ES (Monthly): For long I have been talking about how the weekly time frame is something that has been driving markets ever since we topped out last year. While that still is true, but when we zoom out further and look at what monthly charts are showing us, it seems there is more to this game that didn’t seem to be clear earlier.
ES is now well below 20 months SMA and seems to have backtested long term channel breakdown of earlier this year. Also, the downside momentum of this bear market has still not died down as visible on the MACD and I would expect new lows to ensue in the coming months.

ES (Weekly): On the weekly too, the ES has failed to cross past the 50 weeks SMA and is now back below the demand line of 4270, classic failed breakout.

ES (Daily): Immediate critical support for the bulls would be managing to hold on to daily 20SMA, currently at 4158.

ES conclusion: Monthly and weekly MAs rejection is not a co-incident along with backtesting of long term channel breakdown. While we continue to hold our shorts (As posted on twitter earlier this week), key development would be when bears continue to throw the price below key levels without any hesitation. Those key levels would be the 20 SMA on the daily (4158 for now) and 4130 (weekly demand line). The monthly closing for August would be watched closely.
NQ (Monthly): As mentioned in the last week’s post, this bear market was driven by tech stocks and whatever happens to the NQ is of great sigfnificance. Bulls’ inability to even touch 20 months’ MA and rejection off the long term downward trending line is a good enough sign for the bears to come back with full force.

NQ (Weekly): Even on the weekly, bulls couldn’t even touch 50 weeks MA and we are now staring at the weekly demand line of 12950, once broke, we are surely headed towards the new lows on the tech stocks.

NQ (Daily): Bulls, however have their last hopes pinned on the daily 20 SMA.

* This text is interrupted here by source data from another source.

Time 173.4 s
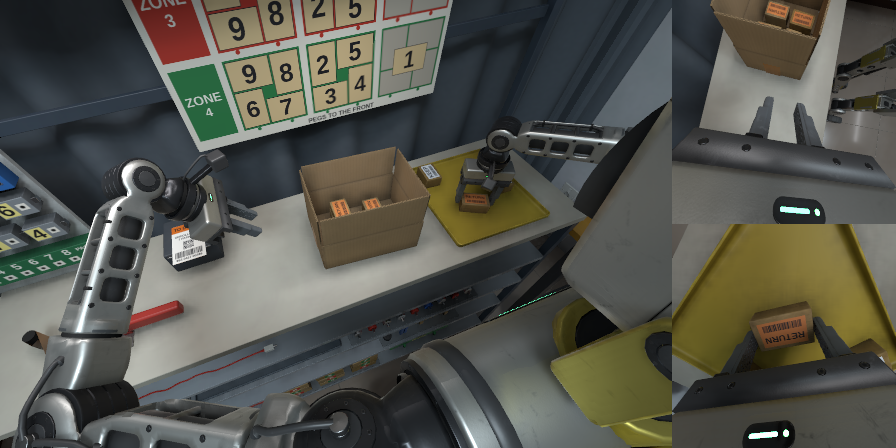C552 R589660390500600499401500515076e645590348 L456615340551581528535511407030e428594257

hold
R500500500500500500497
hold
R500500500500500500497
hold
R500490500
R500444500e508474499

NQ conclusion: Since prices are now driven by the monthly chart, as its clearly visible, I wouldn’t be surprised to see the 20 SMA on the daily gives up in no time in the coming week. Buying Septmeber QQQ puts or buying bear call spreads would be quite a money spinner in the times ahead.
YM (Monthly): Yet another monthly chart has yet another revelation for us – rejected off the 20 months’ SMA ad backtested long term rising wedge breakdown. What lies ahead is painful journey to the pits once we cross past few levels as posted below on the weekly and daily charts.

YM (Weekly): On the weekly too, it has not been able to sustain past the 50 weeks MA and closed with a bearish gravestone doji formation for the last week. Weekly demand zone of 33,300 – 32800 is now key for the bulls to pin their hopes on. I won’t be bullish though.

YM (Daily): Bulls have their hopes in the form of weekly demand zone (33300-32800) and the 20 SMA on the daily (32999 currently).

YM conclusion: YM has not participated much in the previous rally, nor has it followed NQ and ES as much on the downside. One key reason being the fact that it is formed of industrial and cyclical stocks and in the last 12 months, those stocks have been outperforming (thanks to the commodities supercylce). Although, the signs are all bearish, but being short NQ and ES would be far more profitable as against the YM.
RTY (Monthly): Just like NQ, even the small cap index hasn’t been abl to reach its 20 months SMA after breaking past the weekly falling wedge. I would suspect this breakout to be backtested and failing to hold the backtest.

RTY (Weekly): On the weekly, it followed similar path like others – unable to cross past the 50 weeks MA and now headed lower.

RTY (Daily): Bulls have their hopes pinned on the daily demand line of 1920 and 20 SMA currently at 1927.

Bonus update – BTC (Weekly): As posted on twitter, Bitcoin has broken down off the bear flag on the daily chart that’s been forming ever since the June low and is also rejected off the upper trendline of this weekly falling wedge. What lies ahead if the weekly demand line of 19630. I would expect new lows in the coming weeks for the Bitcoin before it starts resepcting the falling wedge for the upside.

BTC daily:

ETH (Weekly): Ethereum has backtested its H&S breakdown on the weekly chart and is well below the shoulder line (And the weekly demand line) of 1720. 1425 lies next in the form of anothe demand line and the new lows after that.

KEY NOTE: The views above posted based on the monthly chart may change based on how we close the month of August and hence following the price matters more than predicting it.